Segunda. En los sucesos de octubre coincidieron dos alzamientos: la rebelión armada de la Generalidad, de naturaleza política, y la revolución social proletaria desarrollada simultáneamente en toda España, principalmente en Asturias y Madrid. La investigación histórica debe centrarse, por tanto, en el esclarecimiento de estas conexiones, todavía confusas, pero que explican casi todo.
Tercera. Los sucesos de octubre tuvieron lugar conocidamente en el mes de octubre de 1934, pero en esos días únicamente emergió un proceso que venía de antes y que se continuó después durante mucho tiempo. Es imprescindible, pues, examinar todo el proceso, desde el principio, y no contentarse con su simple eclosión, consumada en apenas diez horas de la noche del 6 al 7 de octubre en Barcelona. No se trata, por tanto, de escribir una crónica narrativa de los sucesos del 6 de octubre, sino una historia analítica y crítica de un fenómeno complejo y extendido en el tiempo aunque alcanzase su climax en diez horas de aquella noche. Y forzoso es reconocer aquí que, pese a lo mucho y bueno que se ha escrito sobre el particular, todavía nos encontramos ante un enigma histórico en el que las preguntas capitales no tienen respuesta.
Cuarta. En este libro el factor que con más interés se ha seguido es el de la «fractura catalana», de ordinario marginada por los políticos y analistas que acostumbran a practicar deliberada y sistemáticamente la trampa de la «sinécdoque política». Sinécdoque es una figura retórica que consiste en identificar o confundir la parte con el todo o el todo con la parte (un ejército de 20.000 bayonetas que equivalen a 20.000 soldados). Pues bien, en política es habitual apropiarse del todo cuando únicamente se posee una parte. Así es como Maciá o Companys se atrevían a hablar en nombre y representación del «pueblo catalán» siendo así que únicamente contaban con los votos de su partido. Y, por lo mismo, los políticos de la extrema Derecha pretendieron imputar —y naturalmente castigar— a todos los catalanes por un delito de rebelión que sólo había cometido una parte de ellos aunque hablando falsamente en nombre de todos. El empleo de la sinécdoque política es confusionista y suele desembocar en consecuencias disparatadas.

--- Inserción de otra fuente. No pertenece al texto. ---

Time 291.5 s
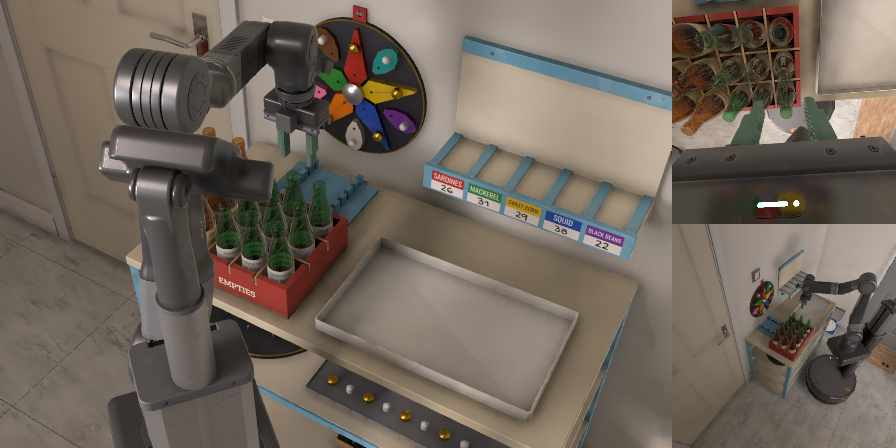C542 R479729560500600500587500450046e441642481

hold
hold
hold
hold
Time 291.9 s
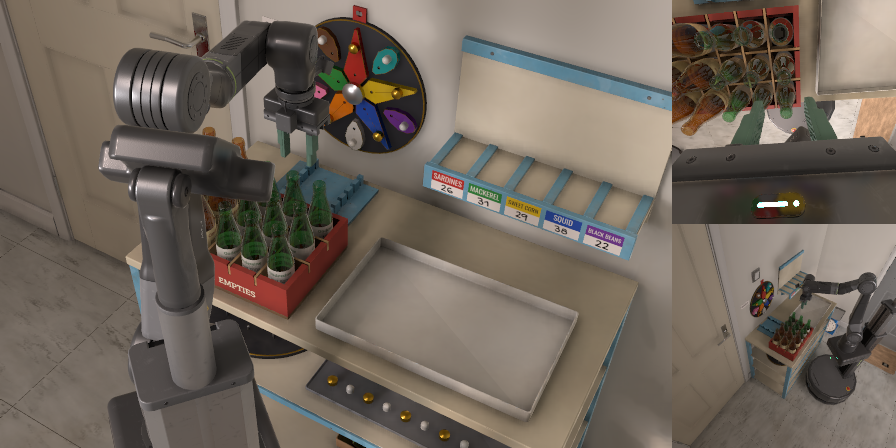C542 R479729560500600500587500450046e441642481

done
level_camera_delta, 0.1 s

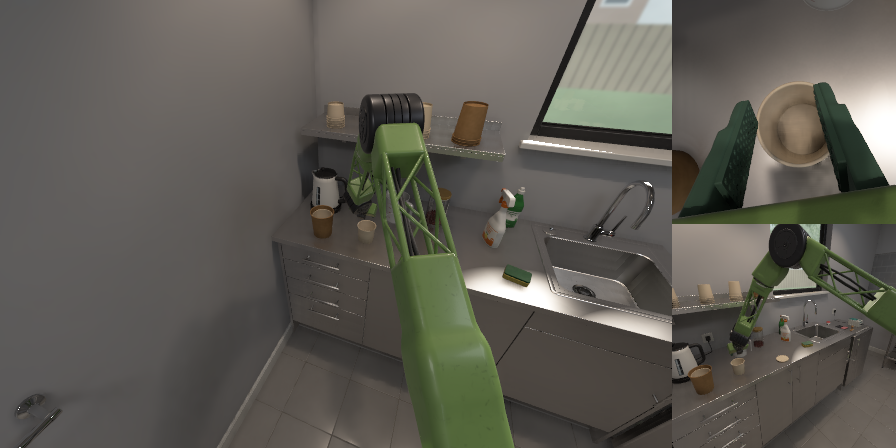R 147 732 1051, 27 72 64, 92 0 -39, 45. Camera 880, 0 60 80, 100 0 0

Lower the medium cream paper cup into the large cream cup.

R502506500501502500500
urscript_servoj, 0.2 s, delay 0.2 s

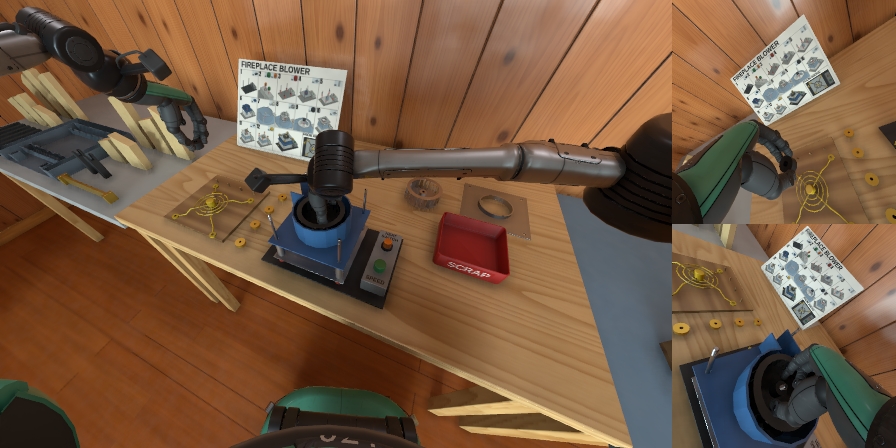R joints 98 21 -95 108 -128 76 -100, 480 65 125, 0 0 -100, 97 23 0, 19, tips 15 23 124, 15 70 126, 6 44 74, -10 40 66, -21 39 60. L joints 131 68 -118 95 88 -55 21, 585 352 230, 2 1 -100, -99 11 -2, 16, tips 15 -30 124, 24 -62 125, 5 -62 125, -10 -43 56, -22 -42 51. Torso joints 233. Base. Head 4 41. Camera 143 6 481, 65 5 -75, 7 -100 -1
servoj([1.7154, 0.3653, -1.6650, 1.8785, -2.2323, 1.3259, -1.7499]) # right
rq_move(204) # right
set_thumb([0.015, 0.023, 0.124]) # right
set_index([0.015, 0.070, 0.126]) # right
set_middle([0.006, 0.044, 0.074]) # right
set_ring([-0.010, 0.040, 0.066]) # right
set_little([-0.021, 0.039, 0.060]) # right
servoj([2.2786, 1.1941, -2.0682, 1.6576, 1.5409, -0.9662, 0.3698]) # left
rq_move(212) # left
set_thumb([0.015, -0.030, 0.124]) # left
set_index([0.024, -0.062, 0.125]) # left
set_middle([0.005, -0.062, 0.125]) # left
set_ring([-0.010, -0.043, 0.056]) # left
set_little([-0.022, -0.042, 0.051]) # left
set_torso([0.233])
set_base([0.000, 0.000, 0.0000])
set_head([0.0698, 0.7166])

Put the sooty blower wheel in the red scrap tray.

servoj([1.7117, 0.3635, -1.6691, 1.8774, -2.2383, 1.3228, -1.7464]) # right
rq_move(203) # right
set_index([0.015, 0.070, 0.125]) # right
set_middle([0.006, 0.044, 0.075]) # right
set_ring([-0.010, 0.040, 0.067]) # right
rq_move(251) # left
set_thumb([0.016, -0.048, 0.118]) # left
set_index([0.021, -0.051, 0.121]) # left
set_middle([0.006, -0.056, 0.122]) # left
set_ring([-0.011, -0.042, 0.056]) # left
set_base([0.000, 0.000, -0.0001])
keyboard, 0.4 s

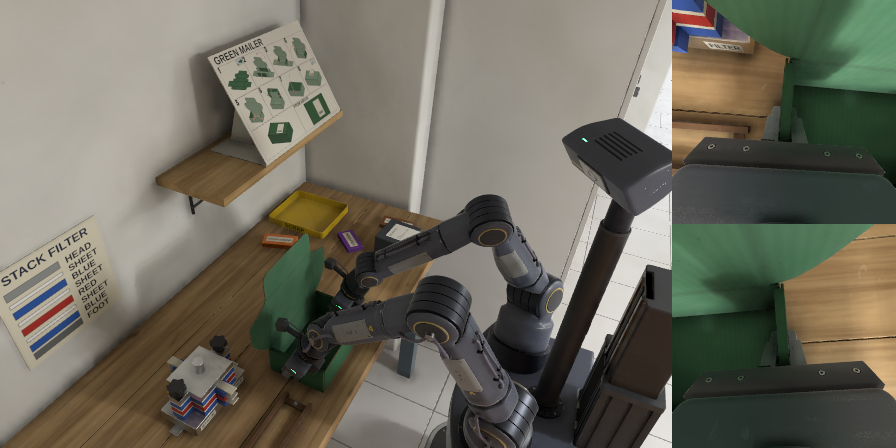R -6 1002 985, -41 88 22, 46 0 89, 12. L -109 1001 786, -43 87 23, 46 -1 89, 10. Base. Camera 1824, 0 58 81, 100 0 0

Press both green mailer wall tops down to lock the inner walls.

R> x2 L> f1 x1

Como consecuencia de esta arbitraria apropiación del todo por la parte se intentó plantear una tensión entre dos bandos —Cataluña contra España— cuando sólo era admisible hablar de una parte de Cataluña junto a sus compañeros de España, por un lado, y de otra parte de Cataluña, junto a sus compañeros de España, por el otro, y, en último extremo, una parte de Cataluña contra la otra: una especie de guerra civil territorial dentro de una guerra civil general.
Dicho sea en términos reduccionistas: izquierdas frente a derechas y no Cataluña frente a España. Lo que en estas circunstancias hizo el 6 de octubre fue ahondar la inevitable fractura entre las izquierdas y las derechas tanto de Cataluña como del resto de España. A los efectos de este libro tal constatación ha tenido unas consecuencias importantes puesto que, basado inevitablemente en fuentes y personas en su mayoría catalanas, no ha escuchado una sola voz (la de Cataluña) sino tres como mínimo: la de la Esquerra, la de la Lliga y la anarquista; las tres catalanas aunque muy diferentes entre sí. Y de esta manera, enfocado el campo desde tres ángulos distintos, se han podido iluminar zonas oscuras y despejarse ciertas contradicciones que eran sólo aparentes.